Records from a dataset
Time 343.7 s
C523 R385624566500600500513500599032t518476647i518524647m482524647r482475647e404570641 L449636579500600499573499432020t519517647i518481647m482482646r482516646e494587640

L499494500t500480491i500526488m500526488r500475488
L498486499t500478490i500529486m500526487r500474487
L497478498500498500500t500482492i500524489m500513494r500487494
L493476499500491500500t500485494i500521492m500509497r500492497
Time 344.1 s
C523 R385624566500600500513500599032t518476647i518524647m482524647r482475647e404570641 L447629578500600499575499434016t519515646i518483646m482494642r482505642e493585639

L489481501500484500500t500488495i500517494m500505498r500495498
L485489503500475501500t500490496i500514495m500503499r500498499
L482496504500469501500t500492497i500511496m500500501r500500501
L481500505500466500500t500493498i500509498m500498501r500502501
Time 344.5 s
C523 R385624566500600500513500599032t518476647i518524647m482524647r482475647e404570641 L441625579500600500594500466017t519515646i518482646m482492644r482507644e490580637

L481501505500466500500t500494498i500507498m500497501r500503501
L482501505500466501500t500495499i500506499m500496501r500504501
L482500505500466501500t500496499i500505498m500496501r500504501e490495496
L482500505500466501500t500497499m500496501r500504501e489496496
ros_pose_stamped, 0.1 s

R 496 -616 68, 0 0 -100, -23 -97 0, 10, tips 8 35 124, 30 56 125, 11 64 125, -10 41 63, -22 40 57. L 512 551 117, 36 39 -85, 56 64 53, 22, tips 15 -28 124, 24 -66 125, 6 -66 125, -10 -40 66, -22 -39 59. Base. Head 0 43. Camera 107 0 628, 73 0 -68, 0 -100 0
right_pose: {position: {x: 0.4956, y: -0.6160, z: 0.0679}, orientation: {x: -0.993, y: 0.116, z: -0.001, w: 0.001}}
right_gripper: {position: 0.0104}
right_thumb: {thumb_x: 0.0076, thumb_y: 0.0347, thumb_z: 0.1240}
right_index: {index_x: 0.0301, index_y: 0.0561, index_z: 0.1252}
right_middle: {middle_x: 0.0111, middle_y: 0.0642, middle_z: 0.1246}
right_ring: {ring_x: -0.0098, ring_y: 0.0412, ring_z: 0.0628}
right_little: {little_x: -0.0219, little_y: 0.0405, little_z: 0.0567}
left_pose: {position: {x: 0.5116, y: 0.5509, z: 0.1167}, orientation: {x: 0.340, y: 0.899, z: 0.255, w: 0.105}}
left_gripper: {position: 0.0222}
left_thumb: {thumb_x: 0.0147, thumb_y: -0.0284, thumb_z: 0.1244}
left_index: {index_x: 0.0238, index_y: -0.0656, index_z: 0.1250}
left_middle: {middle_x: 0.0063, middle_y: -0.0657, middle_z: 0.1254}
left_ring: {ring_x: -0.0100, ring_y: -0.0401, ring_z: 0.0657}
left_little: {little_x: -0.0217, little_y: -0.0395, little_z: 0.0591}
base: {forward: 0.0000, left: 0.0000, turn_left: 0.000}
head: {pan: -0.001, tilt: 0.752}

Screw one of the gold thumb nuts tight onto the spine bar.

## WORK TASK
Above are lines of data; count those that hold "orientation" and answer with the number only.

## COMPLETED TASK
2